Par le passé, plusieurs études localisées ont mis en exergue la variabilité climatique à court terme de la mer Méditerranée. En revanche, aucune n’avait permis de reconstruire l’évolution de la température de la région d’une manière générale. Or, une étude publiée dans la revue Scientific Reports le 28 juin 2020 tend à apporter davantage de précisions.

Rappelons que la Méditerranée est riche en études archéologiques et autres documents historiques. Des données paléoclimatiques pertinentes permettent également d’étudier l’influence potentielle du climat sur les civilisations. Or, les archives fossiles représentent le seul outil valable afin de reconstituer les changements environnementaux. Toutefois, la lecture des “enregistrements marins” reste très difficile. Et pourtant, ceux-ci sont essentiels afin d’identifier les interactions antérieures entre les changements climatiques, l’évolution des sociétés humaines ainsi que leurs stratégies adaptatives.

colisée Rome
Des températures 2°C plus hautes qu’aujourd’hui auraient été à l’origine du déclin de l’Empire romain – Crédits : Wissem Miri / Wikipedia

Une température plus haute de 2°C

L’étude de l’Institut de recherche pour la protection hydrogéologique (IRPI) à Pérouse (Italie) propose de nouveaux enregistrements obtenus dans la partie centrale de la mer Méditerranée. Ceux-ci se basent sur des ratios Mg/Ca (paléothermomètre) obtenus dans les foraminifères planctoniques Globigerinoides ruber. Le fait est que ces enregistrements couvrent les cinq derniers millénaires. Or, ces derniers ont été comparés à d’autres enregistrements antérieurs effectués en mer Égée (Grèce-Turquie), dans le bassin de Minorque (Espagne) ainsi qu’en mer d’Alboran (Espagne-Maroc).

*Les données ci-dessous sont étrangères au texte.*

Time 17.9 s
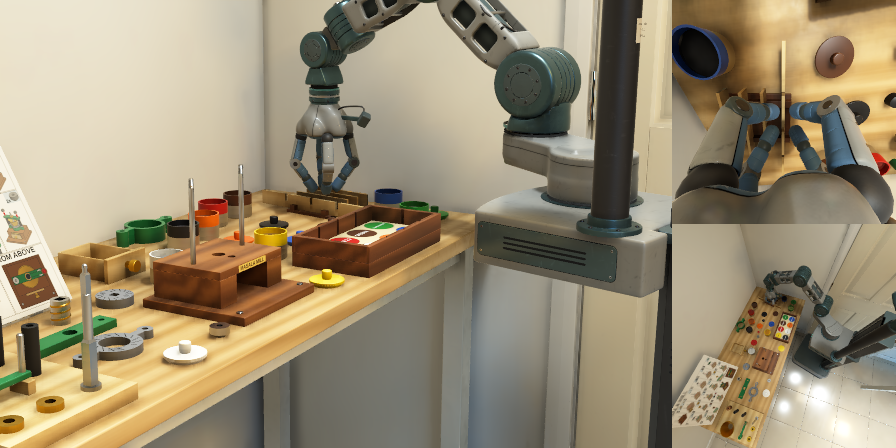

Les résultats ont permis de suggérer la persistance d’une phase chaude distincte durant la période de l’Empire romain sur ses 500 dernières années. Or, cette période serait la plus chaude des deux derniers millénaires en ce qui concerne la Méditerranée occidentale. L’étude met en avant un refroidissement débutant après la période romaine, avec quelques oscillations mineures. Enfin, les auteurs ont avancé l’hypothèse que le réchauffement a pu être à l’origine du déclin de l’Empire romain.